Opinion: Good, bad and ambiguous in new voting system

(Heather Leiphart/News Herald via AP)

Combined ShapeCaption
(Heather Leiphart/News Herald via AP)

Although I’m pleased the Georgia General Assembly acted quickly this session to address flaws in our current voting equipment, I remain concerned that, overall, our state has chosen the less-secure, more-cumbersome, costly option and that too many details — essential for election security and voter confidence — are still undefined.

First, let’s review what’s right about HB 316 and what Georgia gained. It requires: pre-certification election audits to validate initial outcomes; “voting in absolute secrecy;” that voting equipment produce a paper record in a format readable by humans, and that equipment will “mark correctly and accurately.” I’m also pleased that voter education is part of this bill, in the albeit very modest stipulation that poll workers post signs reminding voters to read, review, and verify paper printouts before casting their final votes.

What’s bad about HB 316 is what it could have accomplished but did not: human-readable, hand-marked paper ballots — by far the most cost-effective and cybersecure method of voting. Instead, it establishes a system where electronic ballot markers (EBMs) are used to generate a paper receipt of voter selections — rather than a hand, holding a pen to paper. Overwhelmingly, citizens, computer scientists, cybersecurity experts, and nonpartisan groups recommended and requested hand-marked paper ballots in Georgia over any other method. I am baffled as to why state lawmakers repeatedly ignored such an overwhelming cry.

Further, the new law states that ballots “marked by and printed by EBM” will be the “official record” for recounts and audits. This is concerning because an EBM may have been tampered with and may produce an incorrect paper record. Studies and observations have shown that many voters are not willing, or not able, to verify the paper records printed by EBM. Consequently, incorrect paper records due to system errors or cyberattacks are not excluded from the official tally, audit or recount, and hence the integrity of the election is compromised. The law should establish a better, fail-safe method to preserve election integrity. Hand-marked paper ballots should be used as the “official record.” They provide an auditable paper trail of votes that cannot be tampered by any cyberattack.

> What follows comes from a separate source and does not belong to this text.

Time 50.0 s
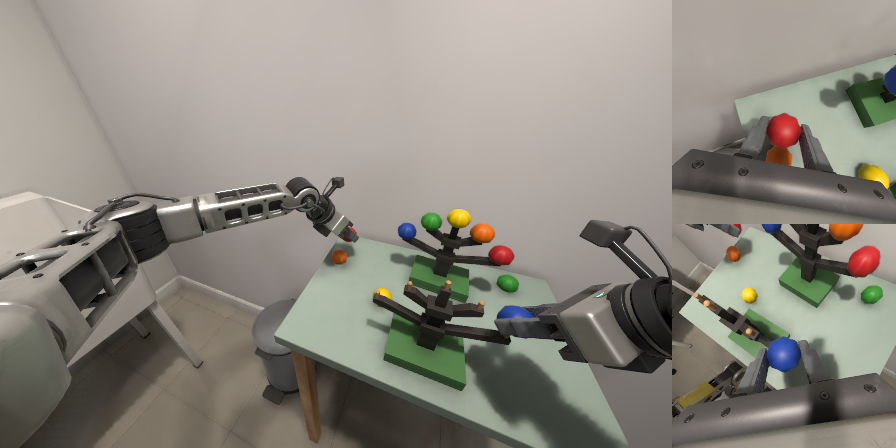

Finally, what is all too important — but seemingly overlooked — are the ambiguities of HB 316. How will pre-certification audits be performed? It’s up to the State Election Board to determine that. What are the cybersecurity and maintenance requirements for equipment? What are the requirements for maintaining the cybersecurity of our voter registration database? This, too, is undefined.

Also concerning, there is no mention in the law or any indication that Georgia will lease, rather than buy, its voting equipment. Leasing was a popular recommendation that emerged from the SAFE Commission, but I fear the idea was forgotten.

I still see a lack of understanding about cybersecurity in this discourse. Frequent news about organizations falling victim to cyberattacks should make it abundantly clear that no system is ever secure. Even when not directly connected to the Internet, a system still can be attacked. For example, the Stuxnet virus infected an Iranian nuclear facility with malware that was introduced into the system via USB or memory card. Therefore, to claim, “our voting machines are not connected to the Internet, and therefore secure” is preposterous. To also say, “Our voting machines have not been attacked yet, and are therefore secure” is unreasonable. No one would believe their home is secure because it has not been burglarized yet.

As part of a cybersecurity research community that works regularly with the Defense Department and global organizations, I am able to study many forms of cyberattack. New attacks are continuously discovered while “hardened systems” are proven to be flawed. This is why I remain an advocate for a hand-marked, paper ballot-based voting system, which guarantees that cyberattacks cannot alter votes.

In summary, we still do not have a secure voting system. Georgia must not presume that a new bill means new voting equipment will be fail-safe. Lawmakers, poll workers, and citizens must become more educated about the methods of attack and more vigilant to protect the cyber-integrity of our election equipment – today, tomorrow, and every year hereafter.

Wenke Lee, Ph.D., is a professor of computer science and co-executive director of the Institute for Information Security and Privacy at the Georgia Institute of Technology. He has published nearly 150 cybersecurity research papers and is a Fellow of the Association of Computer Machinery (ACM).